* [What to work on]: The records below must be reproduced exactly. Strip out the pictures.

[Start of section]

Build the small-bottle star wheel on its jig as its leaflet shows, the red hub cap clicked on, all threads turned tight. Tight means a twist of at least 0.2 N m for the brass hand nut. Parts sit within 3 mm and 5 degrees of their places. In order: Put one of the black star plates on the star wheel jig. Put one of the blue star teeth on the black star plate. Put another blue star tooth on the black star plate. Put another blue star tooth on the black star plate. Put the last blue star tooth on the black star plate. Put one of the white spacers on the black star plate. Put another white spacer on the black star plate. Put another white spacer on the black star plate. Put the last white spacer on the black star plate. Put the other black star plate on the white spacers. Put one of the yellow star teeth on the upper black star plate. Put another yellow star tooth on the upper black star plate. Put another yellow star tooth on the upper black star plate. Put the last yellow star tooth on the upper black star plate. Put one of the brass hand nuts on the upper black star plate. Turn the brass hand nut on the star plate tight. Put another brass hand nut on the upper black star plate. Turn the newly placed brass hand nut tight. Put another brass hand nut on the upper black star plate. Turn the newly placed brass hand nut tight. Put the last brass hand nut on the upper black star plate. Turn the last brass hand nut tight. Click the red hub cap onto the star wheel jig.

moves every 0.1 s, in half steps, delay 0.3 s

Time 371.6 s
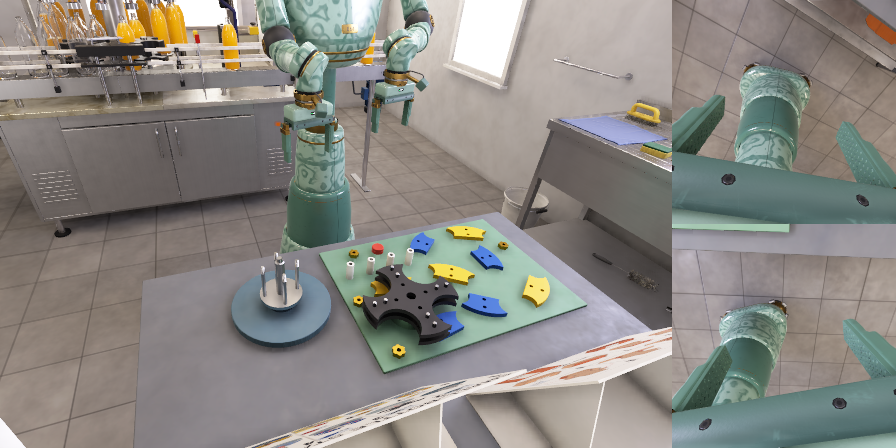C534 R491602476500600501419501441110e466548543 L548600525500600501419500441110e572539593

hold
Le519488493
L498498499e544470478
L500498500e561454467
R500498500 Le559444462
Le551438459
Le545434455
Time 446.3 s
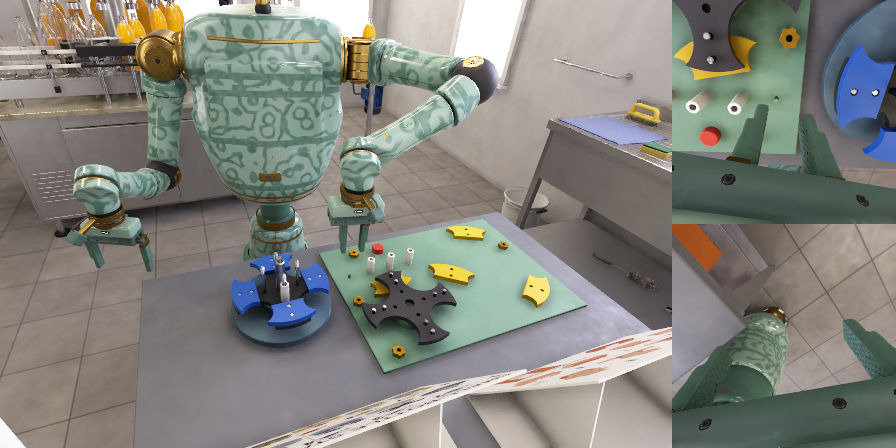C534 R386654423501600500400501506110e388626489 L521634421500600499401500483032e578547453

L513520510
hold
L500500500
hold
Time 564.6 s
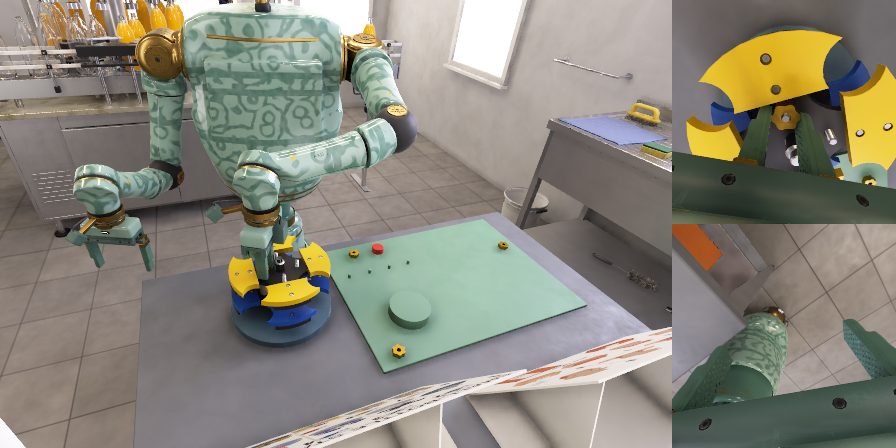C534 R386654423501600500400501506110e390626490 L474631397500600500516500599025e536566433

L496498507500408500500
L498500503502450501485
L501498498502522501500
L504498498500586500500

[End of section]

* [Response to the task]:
Build the small-bottle star wheel on its jig as its leaflet shows, the red hub cap clicked on, all threads turned tight. Tight means a twist of at least 0.2 N m for the brass hand nut. Parts sit within 3 mm and 5 degrees of their places. In order: Put one of the black star plates on the star wheel jig. Put one of the blue star teeth on the black star plate. Put another blue star tooth on the black star plate. Put another blue star tooth on the black star plate. Put the last blue star tooth on the black star plate. Put one of the white spacers on the black star plate. Put another white spacer on the black star plate. Put another white spacer on the black star plate. Put the last white spacer on the black star plate. Put the other black star plate on the white spacers. Put one of the yellow star teeth on the upper black star plate. Put another yellow star tooth on the upper black star plate. Put another yellow star tooth on the upper black star plate. Put the last yellow star tooth on the upper black star plate. Put one of the brass hand nuts on the upper black star plate. Turn the brass hand nut on the star plate tight. Put another brass hand nut on the upper black star plate. Turn the newly placed brass hand nut tight. Put another brass hand nut on the upper black star plate. Turn the newly placed brass hand nut tight. Put the last brass hand nut on the upper black star plate. Turn the last brass hand nut tight. Click the red hub cap onto the star wheel jig.

moves every 0.1 s, in half steps, delay 0.3 s

Time 371.6 s
C534 R491602476500600501419501441110e466548543 L548600525500600501419500441110e572539593

hold
Le519488493
L498498499e544470478
L500498500e561454467
R500498500 Le559444462
Le551438459
Le545434455
Time 446.3 s
C534 R386654423501600500400501506110e388626489 L521634421500600499401500483032e578547453

L513520510
hold
L500500500
hold
Time 564.6 s
C534 R386654423501600500400501506110e390626490 L474631397500600500516500599025e536566433

L496498507500408500500
L498500503502450501485
L501498498502522501500
L504498498500586500500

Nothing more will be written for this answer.